Но еще до суда мы виделись с Анной один раз, когда в день моей выписки я получил разрешение

посетить ее в камере ожидания. Она вышла ко мне вместе с дежурным, уже облаченная в

полосатую рубаху, неряшливая и бледная. Она не ожидала увидеть меня. Быстро замаскировав

удивление под терпеливой холодностью, она присела напротив, и дежурный засек пять минут

нашего свидания.

- Зачем ты пришел? - дрожащим голосом спросила Анна. - Поглумиться надо мной хочешь, да?

- Нет, вовсе нет. Я просто захотел навестить тебя.

Я взял ее руку, но она вырвалась и отодвинулась от меня подальше. В этой полутемной комнате

ее огрызающееся лицо напомнило мне лицо Сиэля. Никогда не обращал внимания, что они так

похожи.

- Ну что, навестил? - бросила сестра. Я нахмурился:

- Я же сам к тебе пришел, зачем ты меня прогоняешь?

- Тебе мало того, что ты будешь глазеть на меня такую с места потерпевшего?

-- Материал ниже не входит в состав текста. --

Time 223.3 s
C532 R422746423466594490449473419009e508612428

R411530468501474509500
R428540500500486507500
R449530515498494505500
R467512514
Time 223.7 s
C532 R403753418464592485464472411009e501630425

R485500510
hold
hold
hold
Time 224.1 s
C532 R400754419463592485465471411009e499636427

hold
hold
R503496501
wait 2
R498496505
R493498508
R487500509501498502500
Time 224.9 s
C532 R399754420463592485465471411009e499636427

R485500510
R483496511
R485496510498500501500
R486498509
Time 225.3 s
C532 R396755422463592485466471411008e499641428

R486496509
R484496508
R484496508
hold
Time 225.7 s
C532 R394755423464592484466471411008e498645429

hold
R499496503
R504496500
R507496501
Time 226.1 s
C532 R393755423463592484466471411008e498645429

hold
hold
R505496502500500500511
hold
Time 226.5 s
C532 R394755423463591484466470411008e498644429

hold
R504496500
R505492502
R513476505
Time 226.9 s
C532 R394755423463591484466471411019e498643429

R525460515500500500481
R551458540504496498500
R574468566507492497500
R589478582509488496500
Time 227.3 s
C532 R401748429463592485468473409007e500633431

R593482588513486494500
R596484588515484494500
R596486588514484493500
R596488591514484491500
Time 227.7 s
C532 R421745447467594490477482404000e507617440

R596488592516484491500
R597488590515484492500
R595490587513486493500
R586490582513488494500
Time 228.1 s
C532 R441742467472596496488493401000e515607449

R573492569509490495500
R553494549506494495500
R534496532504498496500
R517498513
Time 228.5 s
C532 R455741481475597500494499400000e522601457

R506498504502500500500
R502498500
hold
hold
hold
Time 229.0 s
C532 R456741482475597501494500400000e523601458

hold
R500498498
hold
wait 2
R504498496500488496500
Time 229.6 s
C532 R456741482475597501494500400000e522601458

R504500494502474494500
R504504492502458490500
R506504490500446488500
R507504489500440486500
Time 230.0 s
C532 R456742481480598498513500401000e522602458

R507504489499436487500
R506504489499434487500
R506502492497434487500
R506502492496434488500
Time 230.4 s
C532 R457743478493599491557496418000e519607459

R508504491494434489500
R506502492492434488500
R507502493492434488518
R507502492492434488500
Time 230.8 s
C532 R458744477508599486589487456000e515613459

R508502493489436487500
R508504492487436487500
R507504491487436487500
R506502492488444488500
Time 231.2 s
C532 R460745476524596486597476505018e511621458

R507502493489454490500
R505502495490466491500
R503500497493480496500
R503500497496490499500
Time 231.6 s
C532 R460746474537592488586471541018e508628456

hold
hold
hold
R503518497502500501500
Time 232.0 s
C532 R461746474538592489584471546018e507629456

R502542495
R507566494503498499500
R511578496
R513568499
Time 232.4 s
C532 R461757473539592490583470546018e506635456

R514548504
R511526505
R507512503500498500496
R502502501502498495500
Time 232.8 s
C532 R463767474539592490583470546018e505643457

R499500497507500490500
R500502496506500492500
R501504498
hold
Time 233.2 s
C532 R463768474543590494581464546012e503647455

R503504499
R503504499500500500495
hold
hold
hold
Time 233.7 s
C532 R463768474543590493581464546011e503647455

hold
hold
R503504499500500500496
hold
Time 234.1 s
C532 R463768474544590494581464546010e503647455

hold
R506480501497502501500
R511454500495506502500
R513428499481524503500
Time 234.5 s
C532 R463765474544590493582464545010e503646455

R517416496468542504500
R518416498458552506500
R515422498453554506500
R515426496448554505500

- Я не буду участвовать в суде.

Анна вскинула на меня глаза. "Ка-а-ак, ты не будешь?" - не верил ее взгляд.

- Очень смешно, Себастьян, - проворчала она.

- Это не шутка, - спокойно сказал я. - Если хочешь, я вообще не приду на суд.

- Ты сам так решил или тебя уговорили? - спросила она с грустной усмешкой.

- Тот, кто мог бы меня уговорить, сам дал свидетельские показания полиции.

- Сиэль доложил на меня? На свою тетушку?

Теперь она не верила и этому, но я все же кивнул.

- Где он сейчас? - Анна сама схватила и стиснула мою ладонь. - Я хочу с ним поговорить.

- Боюсь, что он не захочет с тобой разговаривать. К тому же, его могут сюда не пустить в силу

возраста.

- Ты чего-то наговорил ему?

Это свидание уже напоминало мне своей напряженностью все ту же незабываемую встречу в

подворотне.

- Я только сказал, что в меня стреляла именно ты, а не Сатклифф, - пояснил я. - Остальные выводы

он сделал сам.

- Теперь он не узнает всей правды, - Анна как будто всхлипнула и бросила мою руку. - Не будешь

же ты сам себя выдавать!

- Сестренка, скажи мне только одно: как и зачем ты поддалась этому крашенному психу? Чего он

тебе такого наобещал?

- Вот зачем ты опять переводишь тему?! - оскорбилась она и отвернулась. - Ничего он мне не

обещал! Я уже и не помню! И меня, кстати, тоже интересует, как Сиэль поддался другому

крашенному психу!

Она вновь повернулась и уставилась в мои непроницаемые бесстыжие глаза.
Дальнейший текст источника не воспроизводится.